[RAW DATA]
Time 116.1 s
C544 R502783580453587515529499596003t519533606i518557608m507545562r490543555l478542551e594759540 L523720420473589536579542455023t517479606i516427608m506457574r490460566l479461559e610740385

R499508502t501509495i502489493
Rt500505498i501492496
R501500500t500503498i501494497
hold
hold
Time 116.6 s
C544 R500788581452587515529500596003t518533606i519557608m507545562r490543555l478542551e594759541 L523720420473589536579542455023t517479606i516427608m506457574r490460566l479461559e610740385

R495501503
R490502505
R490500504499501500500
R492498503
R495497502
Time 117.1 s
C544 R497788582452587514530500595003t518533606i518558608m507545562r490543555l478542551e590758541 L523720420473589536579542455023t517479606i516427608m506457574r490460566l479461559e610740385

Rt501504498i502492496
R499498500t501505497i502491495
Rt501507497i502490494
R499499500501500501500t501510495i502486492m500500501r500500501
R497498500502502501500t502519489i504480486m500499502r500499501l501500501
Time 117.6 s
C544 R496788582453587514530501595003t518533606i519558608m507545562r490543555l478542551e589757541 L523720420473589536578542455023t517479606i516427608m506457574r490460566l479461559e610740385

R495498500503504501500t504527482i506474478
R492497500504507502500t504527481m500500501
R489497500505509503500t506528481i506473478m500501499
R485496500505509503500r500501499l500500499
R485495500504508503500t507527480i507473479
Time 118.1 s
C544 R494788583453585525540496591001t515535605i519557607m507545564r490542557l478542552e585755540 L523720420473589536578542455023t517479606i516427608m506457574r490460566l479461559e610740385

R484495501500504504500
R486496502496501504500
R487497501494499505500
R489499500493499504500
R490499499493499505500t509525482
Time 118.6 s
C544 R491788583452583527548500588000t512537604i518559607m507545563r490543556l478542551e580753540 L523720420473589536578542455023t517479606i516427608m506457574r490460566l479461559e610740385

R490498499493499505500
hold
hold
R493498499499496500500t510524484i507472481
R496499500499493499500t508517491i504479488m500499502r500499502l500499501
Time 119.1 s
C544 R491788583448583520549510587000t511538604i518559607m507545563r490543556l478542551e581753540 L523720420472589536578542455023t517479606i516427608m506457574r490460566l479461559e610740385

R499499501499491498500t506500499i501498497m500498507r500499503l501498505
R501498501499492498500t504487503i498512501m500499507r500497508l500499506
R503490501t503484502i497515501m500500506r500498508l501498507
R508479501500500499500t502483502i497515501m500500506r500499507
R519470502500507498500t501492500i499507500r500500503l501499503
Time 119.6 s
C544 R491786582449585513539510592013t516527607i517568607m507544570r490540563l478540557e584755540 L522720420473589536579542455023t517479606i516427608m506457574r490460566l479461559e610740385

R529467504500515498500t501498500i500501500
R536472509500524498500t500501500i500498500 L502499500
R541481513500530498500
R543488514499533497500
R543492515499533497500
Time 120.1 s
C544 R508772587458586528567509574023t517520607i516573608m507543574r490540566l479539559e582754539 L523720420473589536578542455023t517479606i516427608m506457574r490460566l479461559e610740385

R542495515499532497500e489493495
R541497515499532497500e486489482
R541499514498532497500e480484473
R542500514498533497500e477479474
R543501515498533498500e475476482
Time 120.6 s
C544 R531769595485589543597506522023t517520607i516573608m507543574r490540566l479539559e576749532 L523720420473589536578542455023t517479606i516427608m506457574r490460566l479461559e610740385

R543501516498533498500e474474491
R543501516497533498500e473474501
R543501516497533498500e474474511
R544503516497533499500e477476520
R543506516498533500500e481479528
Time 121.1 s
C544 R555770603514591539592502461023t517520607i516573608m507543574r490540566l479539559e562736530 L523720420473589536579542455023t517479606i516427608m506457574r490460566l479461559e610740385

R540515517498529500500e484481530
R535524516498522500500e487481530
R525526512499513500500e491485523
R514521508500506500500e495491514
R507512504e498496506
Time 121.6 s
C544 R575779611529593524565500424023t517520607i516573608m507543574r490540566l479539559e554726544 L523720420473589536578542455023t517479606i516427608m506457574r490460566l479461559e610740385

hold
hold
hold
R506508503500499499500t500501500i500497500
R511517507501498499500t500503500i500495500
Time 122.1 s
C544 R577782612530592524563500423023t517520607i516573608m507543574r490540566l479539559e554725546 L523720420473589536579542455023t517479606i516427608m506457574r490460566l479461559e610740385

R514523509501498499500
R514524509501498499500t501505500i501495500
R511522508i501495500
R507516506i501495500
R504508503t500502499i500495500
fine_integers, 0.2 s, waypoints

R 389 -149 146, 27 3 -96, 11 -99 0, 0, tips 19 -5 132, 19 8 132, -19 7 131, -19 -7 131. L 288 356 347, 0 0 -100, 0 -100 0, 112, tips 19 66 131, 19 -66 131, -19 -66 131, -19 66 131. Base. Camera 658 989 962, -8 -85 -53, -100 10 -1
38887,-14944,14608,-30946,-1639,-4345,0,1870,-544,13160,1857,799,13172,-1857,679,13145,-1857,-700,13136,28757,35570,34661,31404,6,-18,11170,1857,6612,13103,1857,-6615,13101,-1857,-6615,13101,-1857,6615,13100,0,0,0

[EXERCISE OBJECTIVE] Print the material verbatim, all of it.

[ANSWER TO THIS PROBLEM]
Time 116.1 s
C544 R502783580453587515529499596003t519533606i518557608m507545562r490543555l478542551e594759540 L523720420473589536579542455023t517479606i516427608m506457574r490460566l479461559e610740385

R499508502t501509495i502489493
Rt500505498i501492496
R501500500t500503498i501494497
hold
hold
Time 116.6 s
C544 R500788581452587515529500596003t518533606i519557608m507545562r490543555l478542551e594759541 L523720420473589536579542455023t517479606i516427608m506457574r490460566l479461559e610740385

R495501503
R490502505
R490500504499501500500
R492498503
R495497502
Time 117.1 s
C544 R497788582452587514530500595003t518533606i518558608m507545562r490543555l478542551e590758541 L523720420473589536579542455023t517479606i516427608m506457574r490460566l479461559e610740385

Rt501504498i502492496
R499498500t501505497i502491495
Rt501507497i502490494
R499499500501500501500t501510495i502486492m500500501r500500501
R497498500502502501500t502519489i504480486m500499502r500499501l501500501
Time 117.6 s
C544 R496788582453587514530501595003t518533606i519558608m507545562r490543555l478542551e589757541 L523720420473589536578542455023t517479606i516427608m506457574r490460566l479461559e610740385

R495498500503504501500t504527482i506474478
R492497500504507502500t504527481m500500501
R489497500505509503500t506528481i506473478m500501499
R485496500505509503500r500501499l500500499
R485495500504508503500t507527480i507473479
Time 118.1 s
C544 R494788583453585525540496591001t515535605i519557607m507545564r490542557l478542552e585755540 L523720420473589536578542455023t517479606i516427608m506457574r490460566l479461559e610740385

R484495501500504504500
R486496502496501504500
R487497501494499505500
R489499500493499504500
R490499499493499505500t509525482
Time 118.6 s
C544 R491788583452583527548500588000t512537604i518559607m507545563r490543556l478542551e580753540 L523720420473589536578542455023t517479606i516427608m506457574r490460566l479461559e610740385

R490498499493499505500
hold
hold
R493498499499496500500t510524484i507472481
R496499500499493499500t508517491i504479488m500499502r500499502l500499501
Time 119.1 s
C544 R491788583448583520549510587000t511538604i518559607m507545563r490543556l478542551e581753540 L523720420472589536578542455023t517479606i516427608m506457574r490460566l479461559e610740385

R499499501499491498500t506500499i501498497m500498507r500499503l501498505
R501498501499492498500t504487503i498512501m500499507r500497508l500499506
R503490501t503484502i497515501m500500506r500498508l501498507
R508479501500500499500t502483502i497515501m500500506r500499507
R519470502500507498500t501492500i499507500r500500503l501499503
Time 119.6 s
C544 R491786582449585513539510592013t516527607i517568607m507544570r490540563l478540557e584755540 L522720420473589536579542455023t517479606i516427608m506457574r490460566l479461559e610740385

R529467504500515498500t501498500i500501500
R536472509500524498500t500501500i500498500 L502499500
R541481513500530498500
R543488514499533497500
R543492515499533497500
Time 120.1 s
C544 R508772587458586528567509574023t517520607i516573608m507543574r490540566l479539559e582754539 L523720420473589536578542455023t517479606i516427608m506457574r490460566l479461559e610740385

R542495515499532497500e489493495
R541497515499532497500e486489482
R541499514498532497500e480484473
R542500514498533497500e477479474
R543501515498533498500e475476482
Time 120.6 s
C544 R531769595485589543597506522023t517520607i516573608m507543574r490540566l479539559e576749532 L523720420473589536578542455023t517479606i516427608m506457574r490460566l479461559e610740385

R543501516498533498500e474474491
R543501516497533498500e473474501
R543501516497533498500e474474511
R544503516497533499500e477476520
R543506516498533500500e481479528
Time 121.1 s
C544 R555770603514591539592502461023t517520607i516573608m507543574r490540566l479539559e562736530 L523720420473589536579542455023t517479606i516427608m506457574r490460566l479461559e610740385

R540515517498529500500e484481530
R535524516498522500500e487481530
R525526512499513500500e491485523
R514521508500506500500e495491514
R507512504e498496506
Time 121.6 s
C544 R575779611529593524565500424023t517520607i516573608m507543574r490540566l479539559e554726544 L523720420473589536578542455023t517479606i516427608m506457574r490460566l479461559e610740385

hold
hold
hold
R506508503500499499500t500501500i500497500
R511517507501498499500t500503500i500495500
Time 122.1 s
C544 R577782612530592524563500423023t517520607i516573608m507543574r490540566l479539559e554725546 L523720420473589536579542455023t517479606i516427608m506457574r490460566l479461559e610740385

R514523509501498499500
R514524509501498499500t501505500i501495500
R511522508i501495500
R507516506i501495500
R504508503t500502499i500495500
fine_integers, 0.2 s, waypoints

R 389 -149 146, 27 3 -96, 11 -99 0, 0, tips 19 -5 132, 19 8 132, -19 7 131, -19 -7 131. L 288 356 347, 0 0 -100, 0 -100 0, 112, tips 19 66 131, 19 -66 131, -19 -66 131, -19 66 131. Base. Camera 658 989 962, -8 -85 -53, -100 10 -1
38887,-14944,14608,-30946,-1639,-4345,0,1870,-544,13160,1857,799,13172,-1857,679,13145,-1857,-700,13136,28757,35570,34661,31404,6,-18,11170,1857,6612,13103,1857,-6615,13101,-1857,-6615,13101,-1857,6615,13100,0,0,0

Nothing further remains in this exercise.